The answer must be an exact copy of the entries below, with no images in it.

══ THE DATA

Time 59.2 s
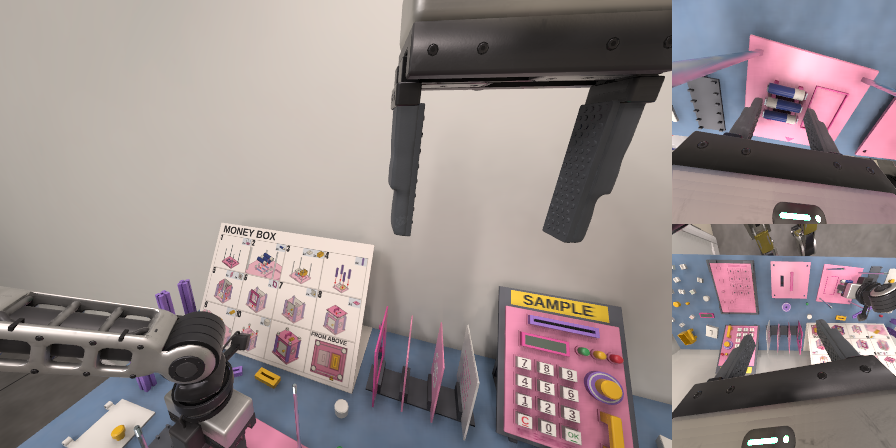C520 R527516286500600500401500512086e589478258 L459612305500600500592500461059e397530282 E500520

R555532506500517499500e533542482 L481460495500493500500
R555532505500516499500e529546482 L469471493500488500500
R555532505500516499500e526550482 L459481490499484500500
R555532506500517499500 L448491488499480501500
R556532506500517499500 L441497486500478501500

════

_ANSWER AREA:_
Time 59.2 s
C520 R527516286500600500401500512086e589478258 L459612305500600500592500461059e397530282 E500520

R555532506500517499500e533542482 L481460495500493500500
R555532505500516499500e529546482 L469471493500488500500
R555532505500516499500e526550482 L459481490499484500500
R555532506500517499500 L448491488499480501500
R556532506500517499500 L441497486500478501500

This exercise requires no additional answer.